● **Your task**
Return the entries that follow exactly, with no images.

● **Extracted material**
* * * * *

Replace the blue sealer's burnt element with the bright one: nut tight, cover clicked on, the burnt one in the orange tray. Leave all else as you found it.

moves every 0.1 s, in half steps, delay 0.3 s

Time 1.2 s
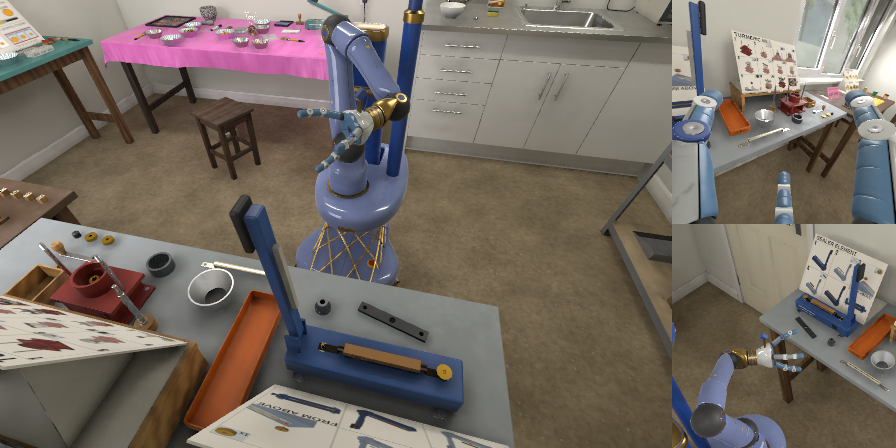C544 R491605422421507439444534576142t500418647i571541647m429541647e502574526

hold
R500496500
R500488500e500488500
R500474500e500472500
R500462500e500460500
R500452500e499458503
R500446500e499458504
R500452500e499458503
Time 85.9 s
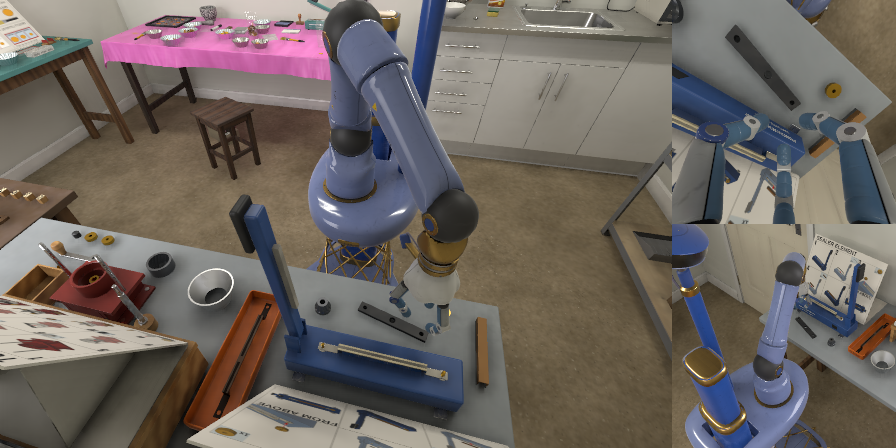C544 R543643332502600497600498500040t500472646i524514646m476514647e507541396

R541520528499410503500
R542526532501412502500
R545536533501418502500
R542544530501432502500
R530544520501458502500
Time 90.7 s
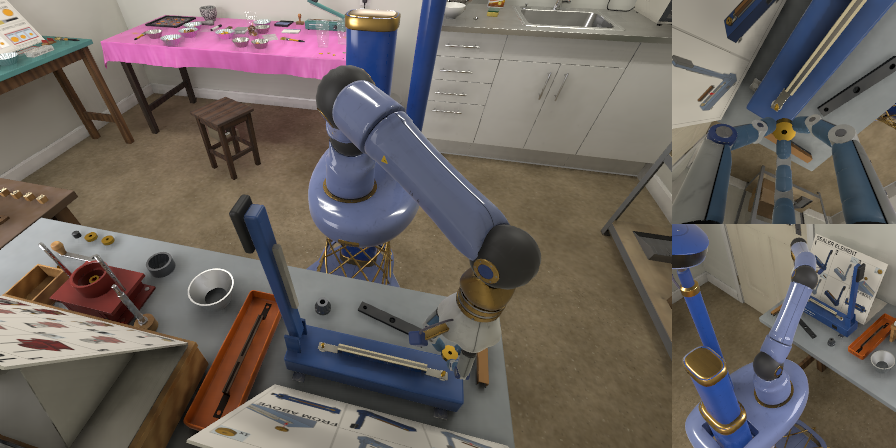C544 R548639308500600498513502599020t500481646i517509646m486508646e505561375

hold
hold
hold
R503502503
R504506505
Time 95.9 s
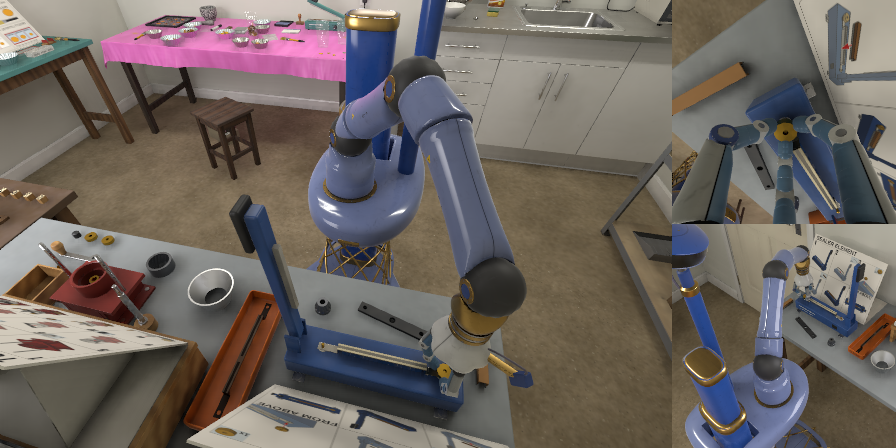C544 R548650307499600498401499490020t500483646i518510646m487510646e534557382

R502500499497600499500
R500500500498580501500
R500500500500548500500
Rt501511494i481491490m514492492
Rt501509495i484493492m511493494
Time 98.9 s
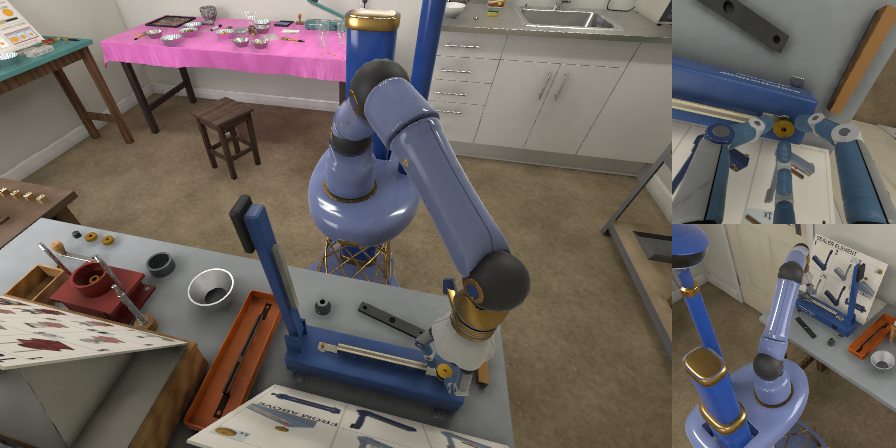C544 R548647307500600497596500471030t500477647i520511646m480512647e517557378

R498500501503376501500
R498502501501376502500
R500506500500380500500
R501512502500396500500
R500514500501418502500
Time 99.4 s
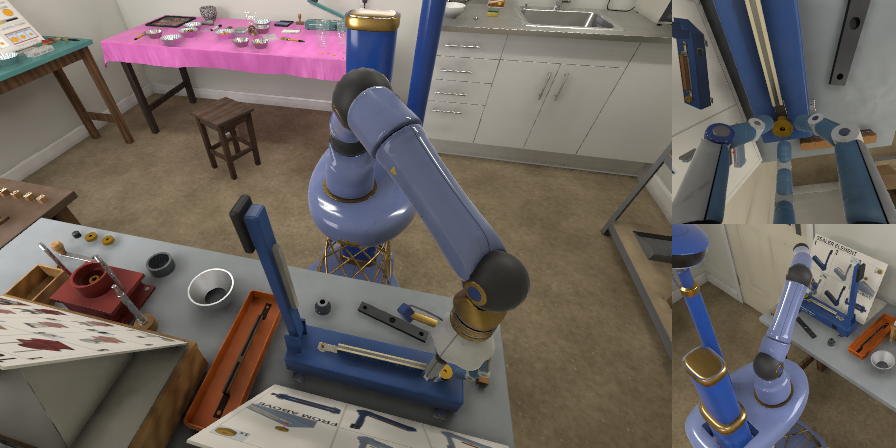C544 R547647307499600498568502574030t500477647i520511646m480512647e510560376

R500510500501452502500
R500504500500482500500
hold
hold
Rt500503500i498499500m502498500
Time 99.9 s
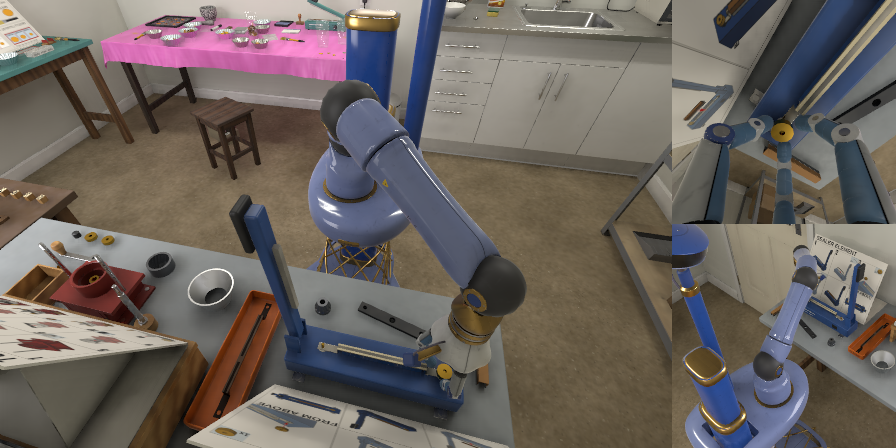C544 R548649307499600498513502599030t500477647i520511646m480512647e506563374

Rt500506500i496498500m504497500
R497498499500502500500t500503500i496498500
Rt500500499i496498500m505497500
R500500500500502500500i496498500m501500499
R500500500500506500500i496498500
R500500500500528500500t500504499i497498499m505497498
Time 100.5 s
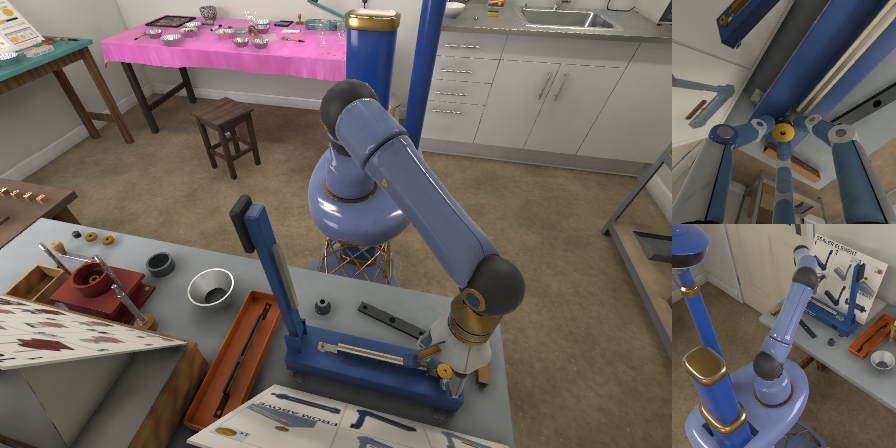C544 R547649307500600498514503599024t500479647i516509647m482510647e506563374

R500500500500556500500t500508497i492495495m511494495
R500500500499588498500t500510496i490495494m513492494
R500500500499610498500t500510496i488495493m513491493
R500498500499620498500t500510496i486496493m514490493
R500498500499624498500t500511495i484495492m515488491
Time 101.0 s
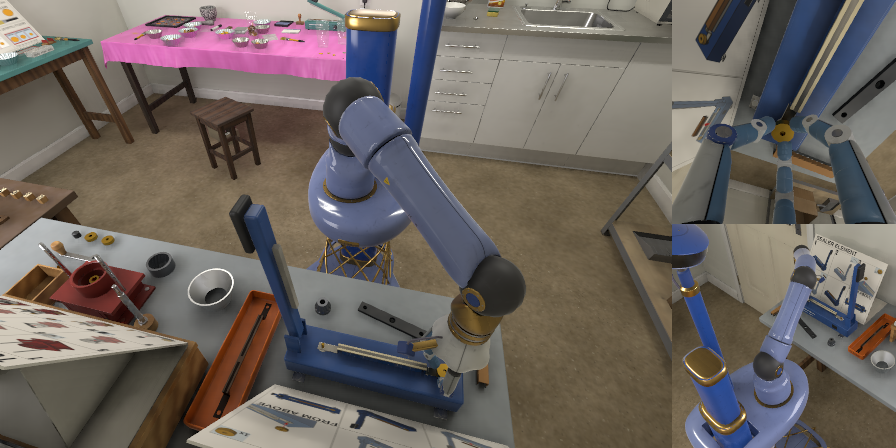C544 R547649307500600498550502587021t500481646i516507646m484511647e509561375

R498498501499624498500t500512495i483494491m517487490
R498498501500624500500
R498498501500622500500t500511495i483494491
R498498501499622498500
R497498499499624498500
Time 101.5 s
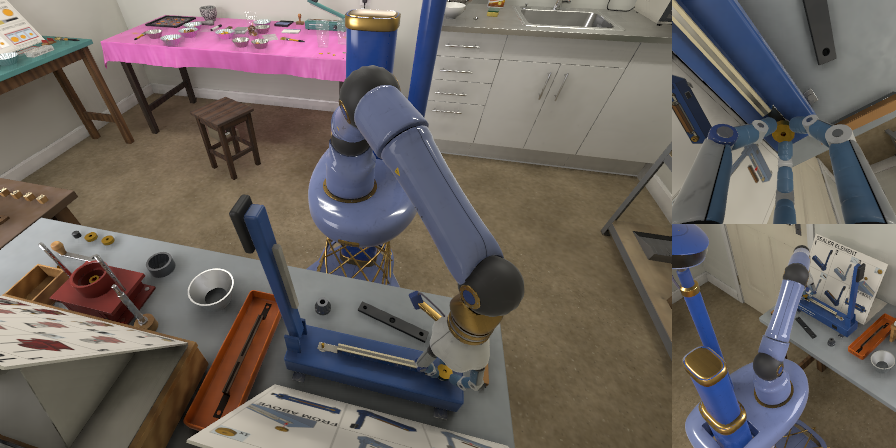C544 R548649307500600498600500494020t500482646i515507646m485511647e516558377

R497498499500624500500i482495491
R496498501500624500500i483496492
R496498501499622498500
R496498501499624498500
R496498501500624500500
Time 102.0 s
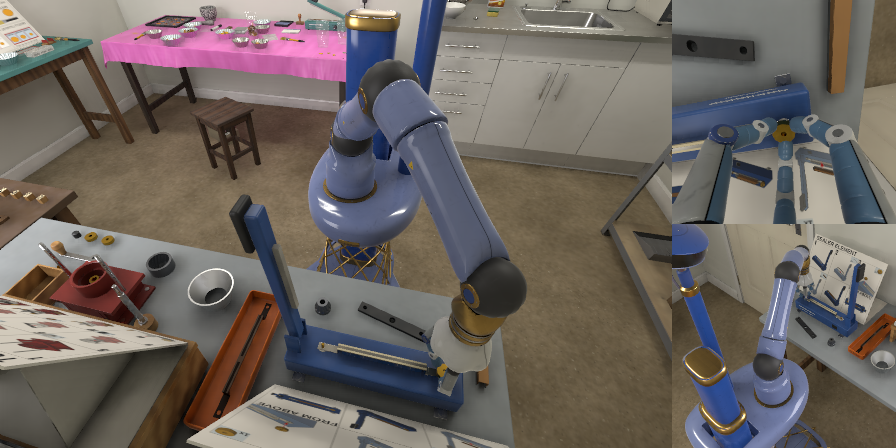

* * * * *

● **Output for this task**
Replace the blue sealer's burnt element with the bright one: nut tight, cover clicked on, the burnt one in the orange tray. Leave all else as you found it.

moves every 0.1 s, in half steps, delay 0.3 s

Time 1.2 s
C544 R491605422421507439444534576142t500418647i571541647m429541647e502574526

hold
R500496500
R500488500e500488500
R500474500e500472500
R500462500e500460500
R500452500e499458503
R500446500e499458504
R500452500e499458503
Time 85.9 s
C544 R543643332502600497600498500040t500472646i524514646m476514647e507541396

R541520528499410503500
R542526532501412502500
R545536533501418502500
R542544530501432502500
R530544520501458502500
Time 90.7 s
C544 R548639308500600498513502599020t500481646i517509646m486508646e505561375

hold
hold
hold
R503502503
R504506505
Time 95.9 s
C544 R548650307499600498401499490020t500483646i518510646m487510646e534557382

R502500499497600499500
R500500500498580501500
R500500500500548500500
Rt501511494i481491490m514492492
Rt501509495i484493492m511493494
Time 98.9 s
C544 R548647307500600497596500471030t500477647i520511646m480512647e517557378

R498500501503376501500
R498502501501376502500
R500506500500380500500
R501512502500396500500
R500514500501418502500
Time 99.4 s
C544 R547647307499600498568502574030t500477647i520511646m480512647e510560376

R500510500501452502500
R500504500500482500500
hold
hold
Rt500503500i498499500m502498500
Time 99.9 s
C544 R548649307499600498513502599030t500477647i520511646m480512647e506563374

Rt500506500i496498500m504497500
R497498499500502500500t500503500i496498500
Rt500500499i496498500m505497500
R500500500500502500500i496498500m501500499
R500500500500506500500i496498500
R500500500500528500500t500504499i497498499m505497498
Time 100.5 s
C544 R547649307500600498514503599024t500479647i516509647m482510647e506563374

R500500500500556500500t500508497i492495495m511494495
R500500500499588498500t500510496i490495494m513492494
R500500500499610498500t500510496i488495493m513491493
R500498500499620498500t500510496i486496493m514490493
R500498500499624498500t500511495i484495492m515488491
Time 101.0 s
C544 R547649307500600498550502587021t500481646i516507646m484511647e509561375

R498498501499624498500t500512495i483494491m517487490
R498498501500624500500
R498498501500622500500t500511495i483494491
R498498501499622498500
R497498499499624498500
Time 101.5 s
C544 R548649307500600498600500494020t500482646i515507646m485511647e516558377

R497498499500624500500i482495491
R496498501500624500500i483496492
R496498501499622498500
R496498501499624498500
R496498501500624500500
Time 102.0 s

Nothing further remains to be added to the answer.